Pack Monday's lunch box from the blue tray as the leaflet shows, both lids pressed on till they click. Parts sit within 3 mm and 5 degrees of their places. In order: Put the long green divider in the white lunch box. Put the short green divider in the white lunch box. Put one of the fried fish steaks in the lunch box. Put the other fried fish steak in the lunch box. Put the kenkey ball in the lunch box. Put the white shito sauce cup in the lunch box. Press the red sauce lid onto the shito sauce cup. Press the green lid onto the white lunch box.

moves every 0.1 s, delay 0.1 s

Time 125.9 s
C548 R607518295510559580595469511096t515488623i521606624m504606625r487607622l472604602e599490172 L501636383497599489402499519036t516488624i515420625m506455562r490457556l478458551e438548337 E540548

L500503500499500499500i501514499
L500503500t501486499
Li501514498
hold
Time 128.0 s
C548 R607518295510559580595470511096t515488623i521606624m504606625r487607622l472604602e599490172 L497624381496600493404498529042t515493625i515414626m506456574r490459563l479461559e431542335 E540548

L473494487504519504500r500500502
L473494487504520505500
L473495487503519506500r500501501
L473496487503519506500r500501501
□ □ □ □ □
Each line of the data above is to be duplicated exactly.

Pack Monday's lunch box from the blue tray as the leaflet shows, both lids pressed on till they click. Parts sit within 3 mm and 5 degrees of their places. In order: Put the long green divider in the white lunch box. Put the short green divider in the white lunch box. Put one of the fried fish steaks in the lunch box. Put the other fried fish steak in the lunch box. Put the kenkey ball in the lunch box. Put the white shito sauce cup in the lunch box. Press the red sauce lid onto the shito sauce cup. Press the green lid onto the white lunch box.

moves every 0.1 s, delay 0.1 s

Time 125.9 s
C548 R607518295510559580595469511096t515488623i521606624m504606625r487607622l472604602e599490172 L501636383497599489402499519036t516488624i515420625m506455562r490457556l478458551e438548337 E540548

L500503500499500499500i501514499
L500503500t501486499
Li501514498
hold
Time 128.0 s
C548 R607518295510559580595470511096t515488623i521606624m504606625r487607622l472604602e599490172 L497624381496600493404498529042t515493625i515414626m506456574r490459563l479461559e431542335 E540548

L473494487504519504500r500500502
L473494487504520505500
L473495487503519506500r500501501
L473496487503519506500r500501501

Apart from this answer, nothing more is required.